研修医の頃、京大に利根川さんが来られて、免疫グロブリン遺伝子再構成についてセミナーをされたのを聞いて、不思議な感動を覚えた。それが臨床を辞めてから、血液幹細胞からB細胞への分化を最初の研究テーマに選んだ理由だと思う。当時、免疫グロブリン遺伝子再構成はよくわかっていたが、それに関わる分子はほとんど分かっていなかった。そんな時、Baltimoreラボの若い研究者だったDavid SchatzがついにRAG1,RAG2の2つのタンパク質で遺伝子再構成が起こることを明らかにした。彼がRAGを見つけるまで、何回かミーティングで一緒になることがあったが、東海岸のエリート研究者を絵に描いたような印象は今でも忘れない。
あれからすでに30年以上経っているが、今日紹介するエール大学論文を読んでSchatzが今もRAGについて研究していることを知り懐かしく紹介することにした。タイトルは「Transposon molecular domestication and the evolution of the RAG recombinase(トランスポゾンの飼いならしによるRAGリコンビナーゼの進化)」だ。
免疫グロブリン遺伝子を正確に編集するRAG1/RAG2分子が、動く遺伝子トランスポゾンから進化しただろうことは当時から想定されたいた。その後、ショウジョウバエのゲノムからin silicoで再構成されたTransibがそのルーツで、その後ナメクジウオのRAG1/2プロトタイプを経て進化したことが明らかになっていたようだ。
この研究ではRAG1/RAG2の最も近い親戚と言えるproto(p)RAG1/proto(p)RAG2の、酵素活性、構造、トランスポゾン活性などを比較し、RAG1/RAG2のような正確な遺伝子編集酵素が進化してきたのかを調べている。
ほとんどの読者はもはや馴染みはないと思うが、RAGはゲノム上の極めて正確なシグナル配列セット(これもトランスポゾン由来と考えられる)を認識して、シグナル配列を切り出し、ゲノム側の断片はヘアピン構造を作らせた後、DNA修復で再結合させる一方、断片の方はシグナル部分で再結合させ新たなトランスポゾンになるのを抑えている。この辺りの研究については、1980年ごろ大変な競争があって懐かしいが、ナメクジウオのpRAGと比べると、まずRAGではシグナル配列の両端を必ずカットする一方、pRAGでは様々なタイプの断片ができてしまうこと、そしてpRAGでは切り出した後ゲノムの他の場所に挿入されるトランスポゾン活性が残っていることがわかった。
そこで、クライオ電顕を用いた構造解析を行い、トランスポゾン活性をどのように抑えている分子変化を特定している。詳細を省いて、この解析からわかった進化の過程をまとめると次のようになる。

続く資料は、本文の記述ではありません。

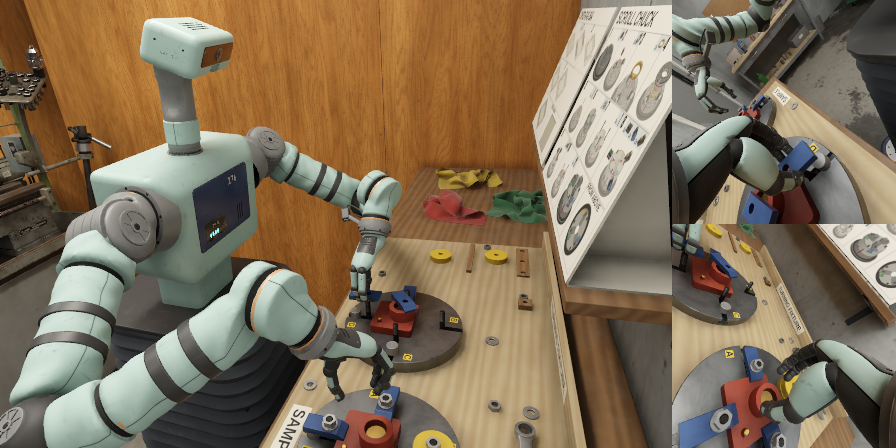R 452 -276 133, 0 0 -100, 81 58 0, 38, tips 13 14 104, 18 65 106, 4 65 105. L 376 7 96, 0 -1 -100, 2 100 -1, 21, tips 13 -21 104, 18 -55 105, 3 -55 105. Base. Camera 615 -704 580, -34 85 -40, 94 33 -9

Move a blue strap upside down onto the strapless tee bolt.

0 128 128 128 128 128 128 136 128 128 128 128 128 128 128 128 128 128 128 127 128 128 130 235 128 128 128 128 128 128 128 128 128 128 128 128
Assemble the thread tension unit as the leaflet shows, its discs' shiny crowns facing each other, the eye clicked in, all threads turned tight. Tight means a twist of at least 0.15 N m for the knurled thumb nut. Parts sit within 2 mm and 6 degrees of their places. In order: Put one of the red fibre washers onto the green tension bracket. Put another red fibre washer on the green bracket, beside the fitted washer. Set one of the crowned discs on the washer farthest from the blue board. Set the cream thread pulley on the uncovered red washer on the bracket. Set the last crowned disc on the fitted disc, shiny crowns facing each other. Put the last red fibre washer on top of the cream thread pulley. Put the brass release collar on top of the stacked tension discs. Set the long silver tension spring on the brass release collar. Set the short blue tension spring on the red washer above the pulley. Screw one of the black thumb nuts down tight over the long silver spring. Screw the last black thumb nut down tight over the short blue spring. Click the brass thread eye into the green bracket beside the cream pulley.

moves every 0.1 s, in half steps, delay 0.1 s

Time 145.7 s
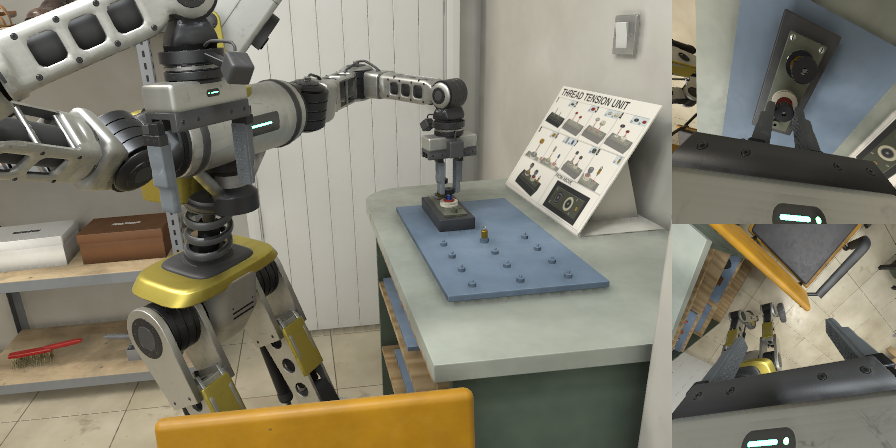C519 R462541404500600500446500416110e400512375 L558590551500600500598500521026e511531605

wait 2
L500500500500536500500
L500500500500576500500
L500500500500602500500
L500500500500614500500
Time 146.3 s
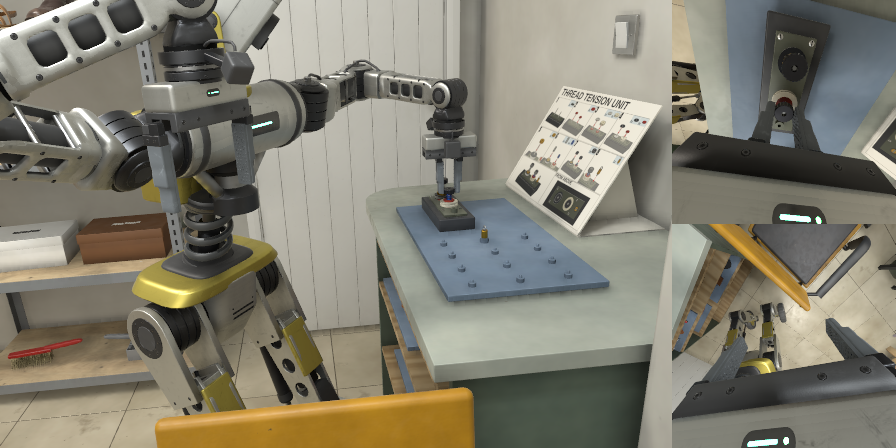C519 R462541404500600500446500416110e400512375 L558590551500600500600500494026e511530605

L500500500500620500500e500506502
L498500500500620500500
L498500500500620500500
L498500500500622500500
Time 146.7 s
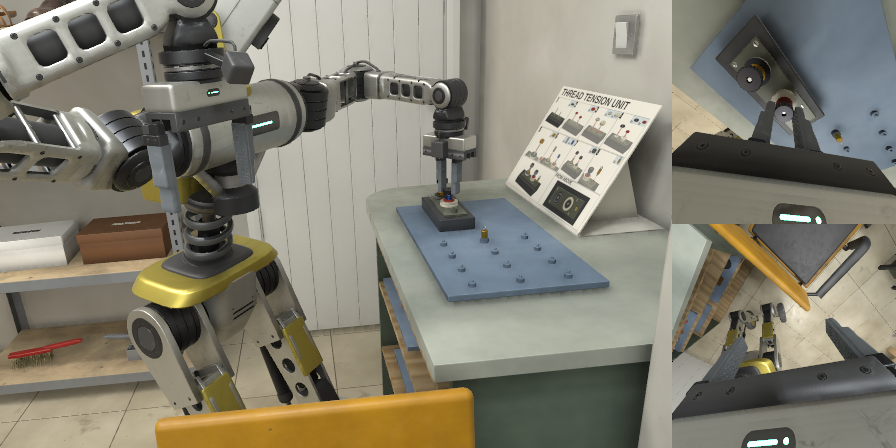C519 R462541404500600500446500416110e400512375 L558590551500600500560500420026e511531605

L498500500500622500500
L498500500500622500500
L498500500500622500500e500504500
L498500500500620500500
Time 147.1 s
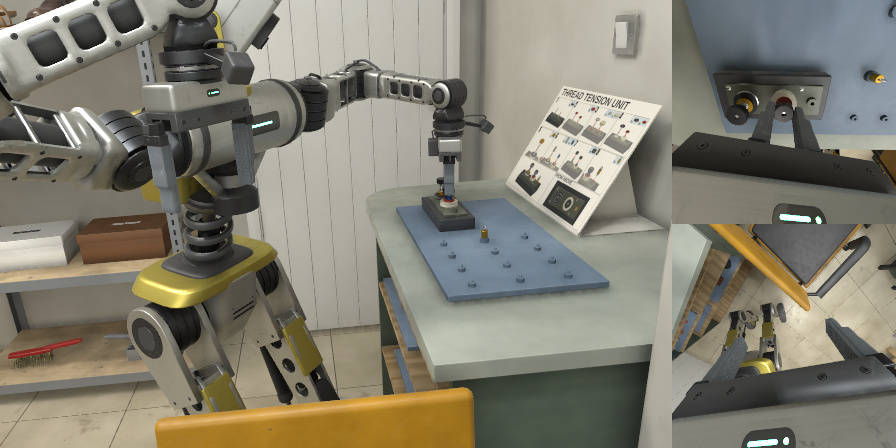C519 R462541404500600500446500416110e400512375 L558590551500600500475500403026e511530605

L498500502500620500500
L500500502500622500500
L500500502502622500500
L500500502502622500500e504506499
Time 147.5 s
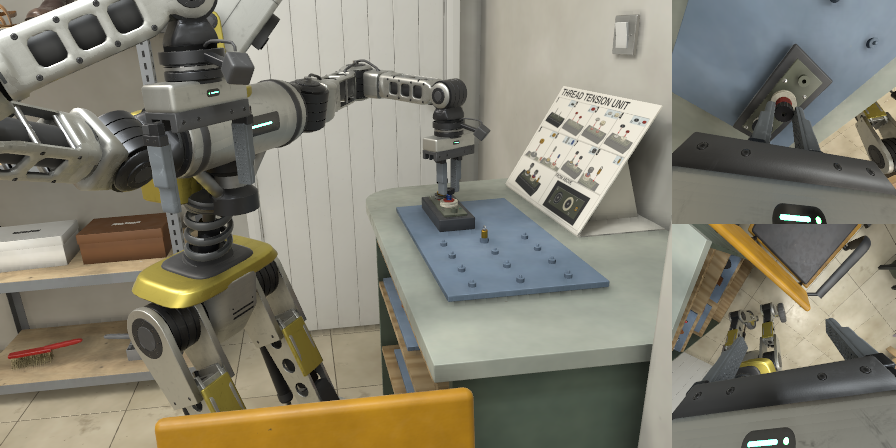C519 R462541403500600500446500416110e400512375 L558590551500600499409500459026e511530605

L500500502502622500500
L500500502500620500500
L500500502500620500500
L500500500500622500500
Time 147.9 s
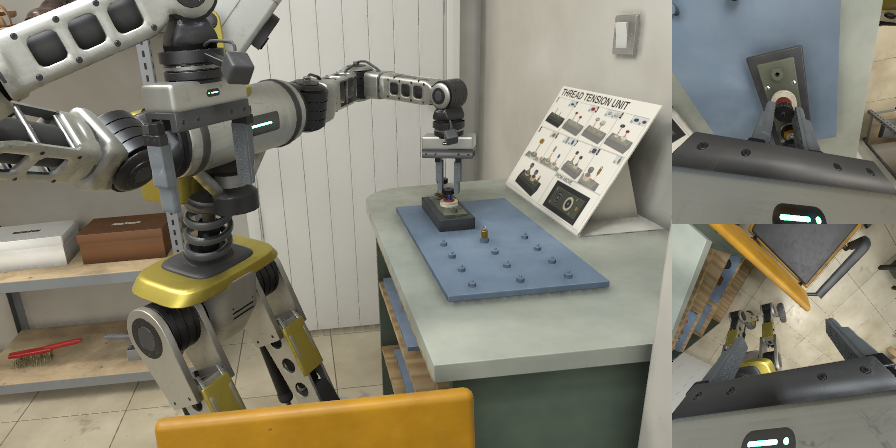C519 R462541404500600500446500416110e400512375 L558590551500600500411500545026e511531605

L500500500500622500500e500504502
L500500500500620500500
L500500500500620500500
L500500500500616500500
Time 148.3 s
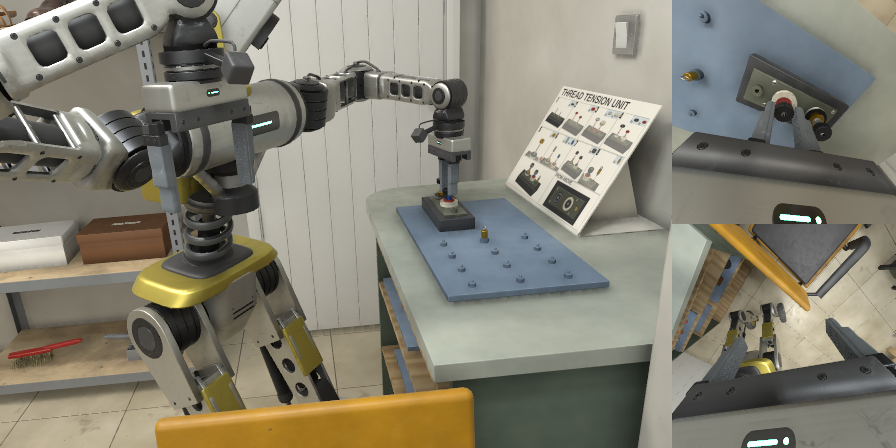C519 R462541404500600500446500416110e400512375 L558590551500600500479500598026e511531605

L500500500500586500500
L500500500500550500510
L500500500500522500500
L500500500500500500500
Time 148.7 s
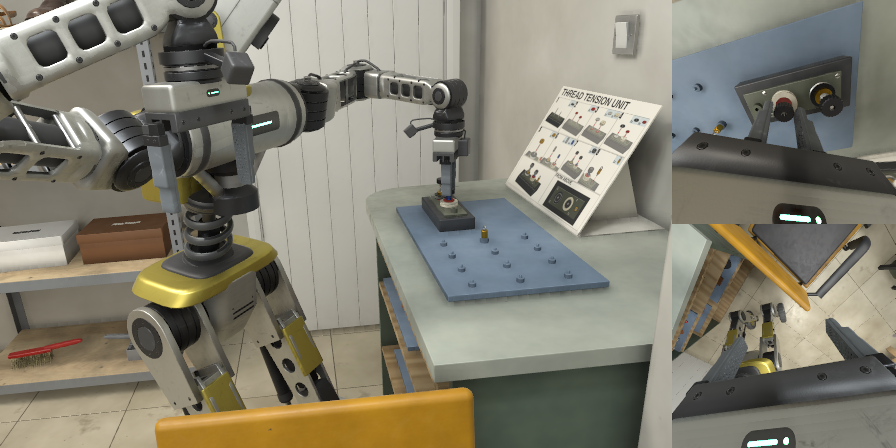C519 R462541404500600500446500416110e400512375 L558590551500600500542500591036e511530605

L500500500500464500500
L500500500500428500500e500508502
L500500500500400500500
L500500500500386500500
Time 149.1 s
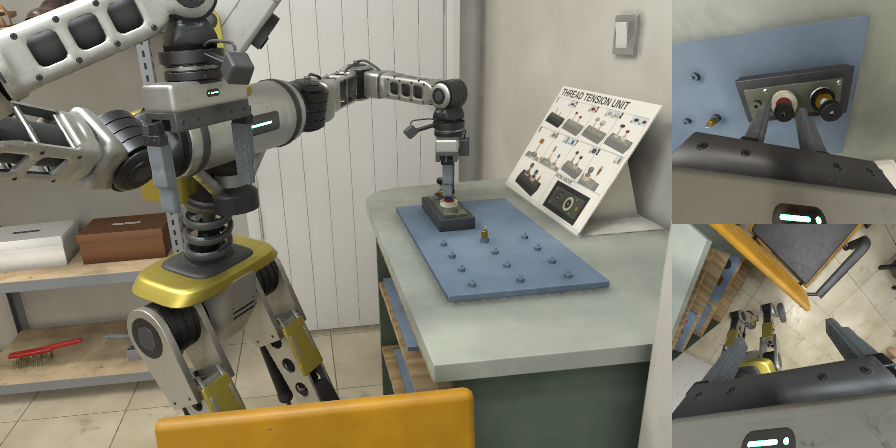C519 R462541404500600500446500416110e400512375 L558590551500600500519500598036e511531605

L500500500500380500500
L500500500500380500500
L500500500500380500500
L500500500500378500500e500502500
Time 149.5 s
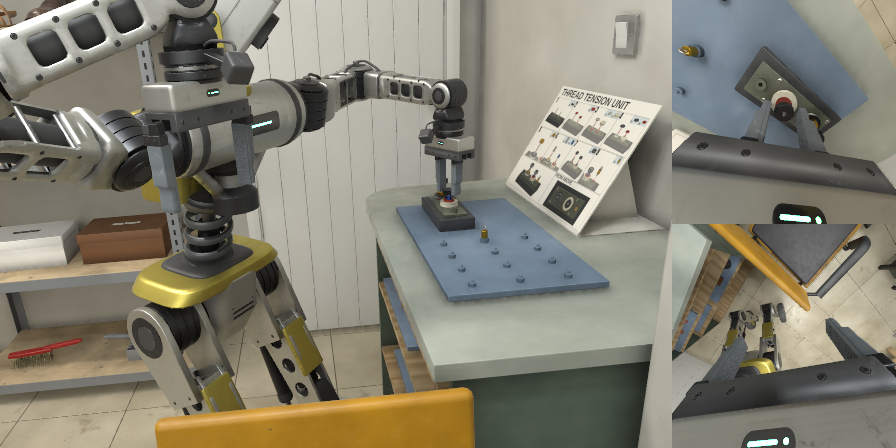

これまではシグナル配列断片を環状に閉じることで、トランスポゾン活性が抑えられると説明されていたが、実際にはプロトRAG1,RAG2に起こった2つの変化によってトランスポゾン活性が抑えられたRAGが誕生する。一つは、RAG1の840番目のアミノ酸のアルギニンへの変化と、RAG2の酸性のC末の変化で、これにより再構成がシグナル配列に完全に縛られるようになり(12/23ルールと呼ばれている)、さらに切り出した後の細胞内過程を調節してトランスポゾン活性を抑えているというシナリオだ。
もう抗原受容体遺伝子の再構成に興味を持つ人は減ったと思うが、私にとってはSchatzの名前とともに懐かしく思わず紹介した。しかし、これほどマニアックなプロの研究がしっかりと進んでいることを見て、大変感銘を受けた。
抗原受容体遺伝子の再構成に興味を持つ人は減った
↓
RAG1/RAG2、TCRの再構成も関与しているみたいで、そうした観点からは、大いに興味をひかれます。